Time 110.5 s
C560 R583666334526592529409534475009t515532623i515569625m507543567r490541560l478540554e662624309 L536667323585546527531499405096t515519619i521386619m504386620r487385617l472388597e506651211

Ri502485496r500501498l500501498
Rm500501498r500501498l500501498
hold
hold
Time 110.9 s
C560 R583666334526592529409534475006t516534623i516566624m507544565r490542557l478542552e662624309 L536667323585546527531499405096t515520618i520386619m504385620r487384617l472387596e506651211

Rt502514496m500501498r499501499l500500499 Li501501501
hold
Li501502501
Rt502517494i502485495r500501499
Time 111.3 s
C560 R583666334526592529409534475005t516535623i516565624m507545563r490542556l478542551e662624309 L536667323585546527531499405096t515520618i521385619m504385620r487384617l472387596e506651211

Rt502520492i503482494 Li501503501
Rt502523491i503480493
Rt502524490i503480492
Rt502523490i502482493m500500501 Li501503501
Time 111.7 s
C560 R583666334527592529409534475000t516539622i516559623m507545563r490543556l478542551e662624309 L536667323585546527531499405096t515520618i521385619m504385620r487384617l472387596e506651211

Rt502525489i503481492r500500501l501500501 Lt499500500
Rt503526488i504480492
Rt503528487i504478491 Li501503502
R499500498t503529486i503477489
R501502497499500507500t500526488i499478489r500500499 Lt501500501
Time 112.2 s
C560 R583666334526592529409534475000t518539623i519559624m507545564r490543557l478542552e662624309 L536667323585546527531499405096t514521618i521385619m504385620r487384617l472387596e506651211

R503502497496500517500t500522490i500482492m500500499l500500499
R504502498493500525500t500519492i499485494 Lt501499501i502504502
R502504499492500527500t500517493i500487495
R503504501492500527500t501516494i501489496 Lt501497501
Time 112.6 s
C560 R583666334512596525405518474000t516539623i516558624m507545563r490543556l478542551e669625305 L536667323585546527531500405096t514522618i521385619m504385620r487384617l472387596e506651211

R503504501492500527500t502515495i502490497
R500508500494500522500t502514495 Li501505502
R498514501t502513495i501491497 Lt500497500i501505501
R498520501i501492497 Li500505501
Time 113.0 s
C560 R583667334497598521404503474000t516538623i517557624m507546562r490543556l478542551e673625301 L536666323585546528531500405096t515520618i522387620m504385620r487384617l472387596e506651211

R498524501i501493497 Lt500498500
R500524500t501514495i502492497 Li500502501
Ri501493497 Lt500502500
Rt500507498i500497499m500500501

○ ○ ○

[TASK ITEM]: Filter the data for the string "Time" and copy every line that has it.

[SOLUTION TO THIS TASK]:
Time 110.5 s
Time 110.9 s
Time 111.3 s
Time 111.7 s
Time 112.2 s
Time 112.6 s
Time 113.0 s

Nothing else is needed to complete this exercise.